Non-equilibrium dynamics of gene expression and the Jarzynski equality

In order to express specific genes at the right time, the transcription of genes is regulated by the presence and absence of transcription factor molecules. With transcription factor concentrations undergoing constant changes, gene transcription takes place out of equilibrium. In this paper we discuss a simple mapping between dynamic models of gene expression and stochastic systems driven out of equilibrium. Using this mapping, results of nonequilibrium statistical mechanics such as the Jarzynski equality and the fluctuation theorem are demonstrated for gene expression dynamics.
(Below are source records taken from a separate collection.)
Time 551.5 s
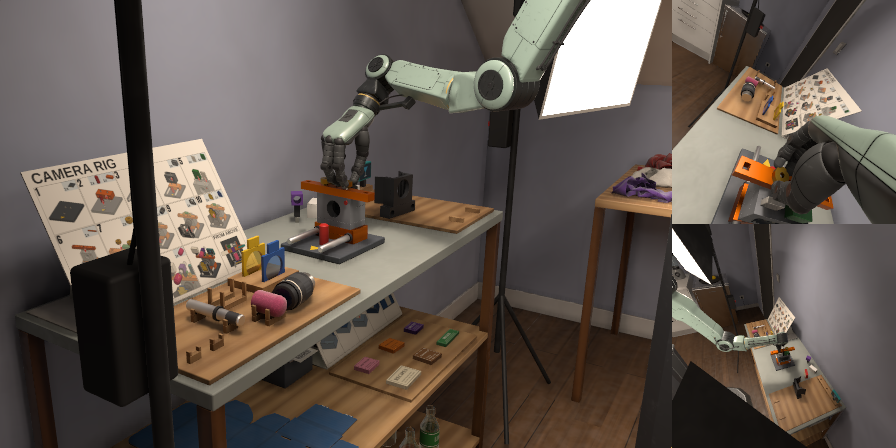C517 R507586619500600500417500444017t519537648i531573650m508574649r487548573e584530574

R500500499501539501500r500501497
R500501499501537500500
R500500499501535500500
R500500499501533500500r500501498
Applications of this approach include the determination of regulatory interactions between genes from experimental gene expression data.

💡 Research Summary

The paper addresses a fundamental problem in molecular biology: how genes are turned on and off in a constantly changing intracellular environment. Transcription factors (TFs) act as external drivers whose concentrations fluctuate over time, pushing the transcription process out of thermodynamic equilibrium. The authors propose a formal mapping between stochastic gene‑expression models and driven non‑equilibrium statistical‑mechanical systems, specifically the Langevin‑Boltzmann framework. In this mapping, the TF concentration plays the role of a time‑dependent control parameter, while the promoter state (active or inactive) corresponds to the microscopic state of a physical system. The work performed on the system, defined as the integral of the change in an effective Hamiltonian with respect to the TF concentration, quantifies the energetic cost of driving transcription.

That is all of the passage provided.